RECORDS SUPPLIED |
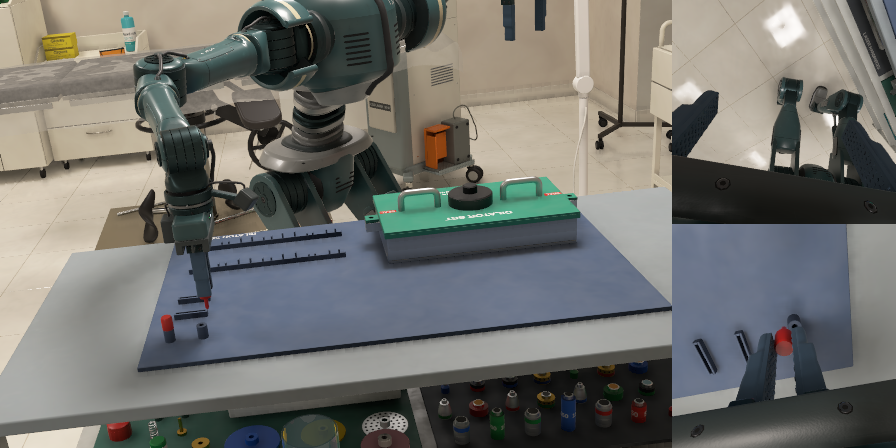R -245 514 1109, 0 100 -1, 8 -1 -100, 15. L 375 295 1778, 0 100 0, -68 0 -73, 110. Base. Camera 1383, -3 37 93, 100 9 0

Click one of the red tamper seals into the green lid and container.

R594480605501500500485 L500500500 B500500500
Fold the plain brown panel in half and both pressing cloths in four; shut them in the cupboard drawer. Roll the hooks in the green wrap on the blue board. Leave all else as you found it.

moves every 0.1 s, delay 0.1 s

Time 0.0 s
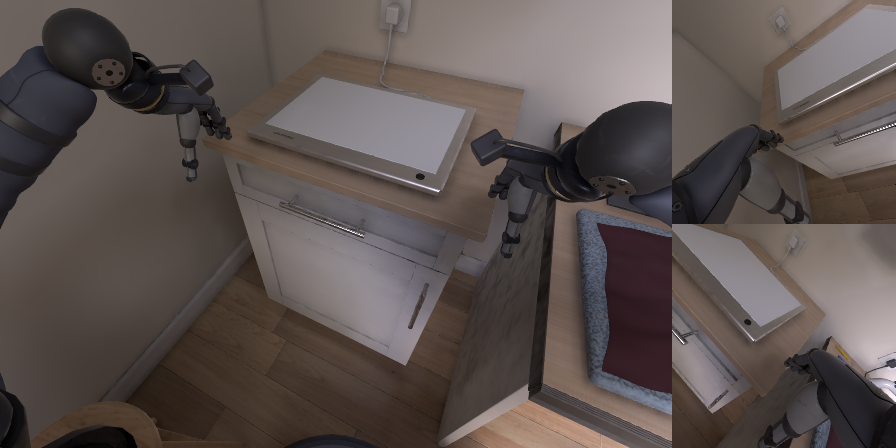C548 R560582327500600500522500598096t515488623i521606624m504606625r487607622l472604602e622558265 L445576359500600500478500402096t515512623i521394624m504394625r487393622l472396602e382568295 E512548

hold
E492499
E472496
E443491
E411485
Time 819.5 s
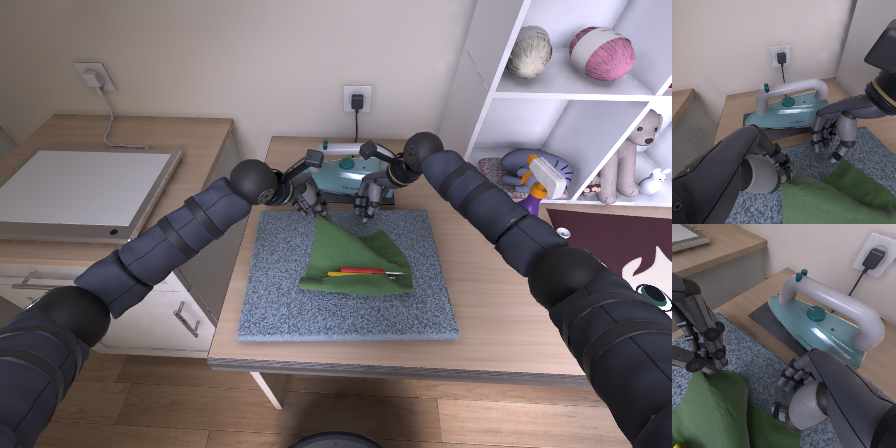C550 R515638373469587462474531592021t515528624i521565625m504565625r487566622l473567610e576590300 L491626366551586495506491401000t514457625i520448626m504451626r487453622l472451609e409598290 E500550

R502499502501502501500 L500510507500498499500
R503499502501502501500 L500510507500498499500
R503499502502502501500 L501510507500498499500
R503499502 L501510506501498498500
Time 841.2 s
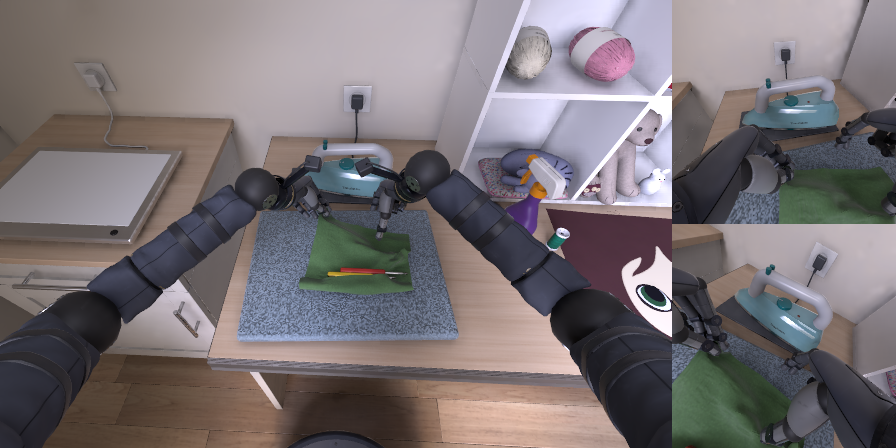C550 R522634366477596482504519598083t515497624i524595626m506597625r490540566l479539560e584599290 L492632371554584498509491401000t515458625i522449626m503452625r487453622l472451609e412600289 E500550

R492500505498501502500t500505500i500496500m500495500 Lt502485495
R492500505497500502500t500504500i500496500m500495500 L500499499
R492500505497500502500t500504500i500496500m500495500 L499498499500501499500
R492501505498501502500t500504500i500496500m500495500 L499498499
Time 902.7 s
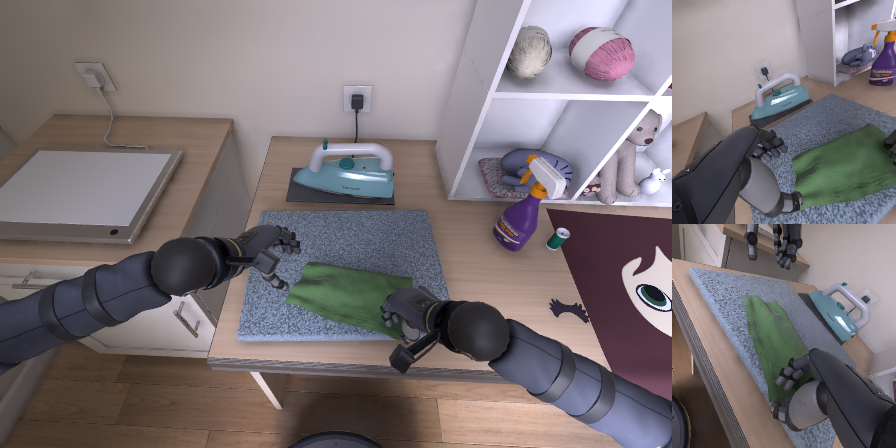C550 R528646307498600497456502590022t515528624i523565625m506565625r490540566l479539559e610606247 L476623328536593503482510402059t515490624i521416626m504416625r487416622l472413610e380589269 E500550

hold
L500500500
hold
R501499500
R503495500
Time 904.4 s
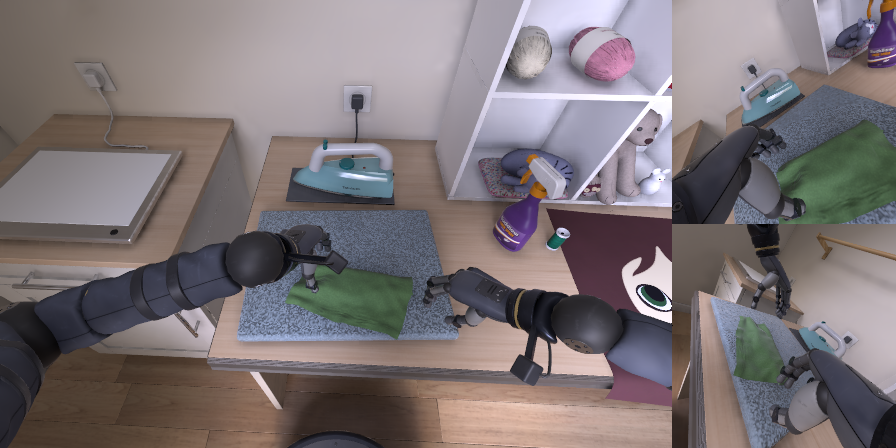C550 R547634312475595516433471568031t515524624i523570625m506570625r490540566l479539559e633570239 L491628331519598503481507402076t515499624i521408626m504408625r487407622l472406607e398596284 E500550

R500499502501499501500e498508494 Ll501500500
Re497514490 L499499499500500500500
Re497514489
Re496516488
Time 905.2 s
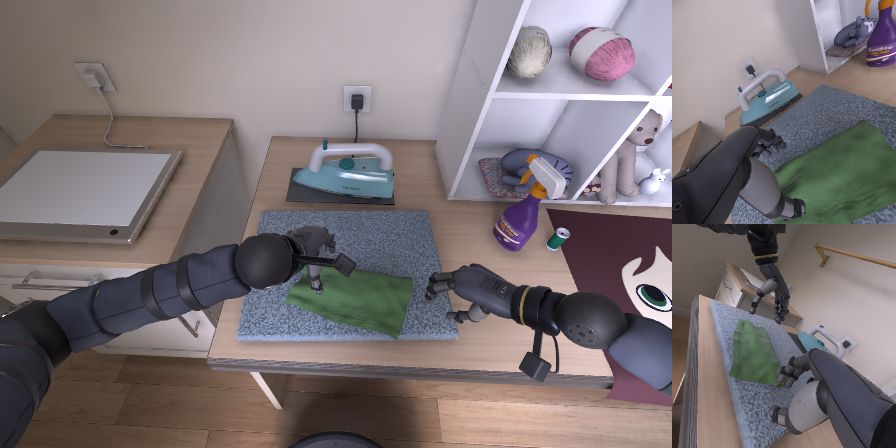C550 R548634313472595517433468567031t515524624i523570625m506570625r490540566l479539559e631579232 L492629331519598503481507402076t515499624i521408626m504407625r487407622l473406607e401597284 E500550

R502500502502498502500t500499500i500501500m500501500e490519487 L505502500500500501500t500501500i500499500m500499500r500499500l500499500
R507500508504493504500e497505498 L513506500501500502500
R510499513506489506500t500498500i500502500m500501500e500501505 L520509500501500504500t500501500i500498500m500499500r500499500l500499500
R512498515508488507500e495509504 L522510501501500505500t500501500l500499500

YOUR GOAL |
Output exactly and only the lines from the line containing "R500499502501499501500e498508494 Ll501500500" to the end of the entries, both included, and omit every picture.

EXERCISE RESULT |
R500499502501499501500e498508494 Ll501500500
Re497514490 L499499499500500500500
Re497514489
Re496516488
Time 905.2 s
C550 R548634313472595517433468567031t515524624i523570625m506570625r490540566l479539559e631579232 L492629331519598503481507402076t515499624i521408626m504407625r487407622l473406607e401597284 E500550

R502500502502498502500t500499500i500501500m500501500e490519487 L505502500500500501500t500501500i500499500m500499500r500499500l500499500
R507500508504493504500e497505498 L513506500501500502500
R510499513506489506500t500498500i500502500m500501500e500501505 L520509500501500504500t500501500i500498500m500499500r500499500l500499500
R512498515508488507500e495509504 L522510501501500505500t500501500l500499500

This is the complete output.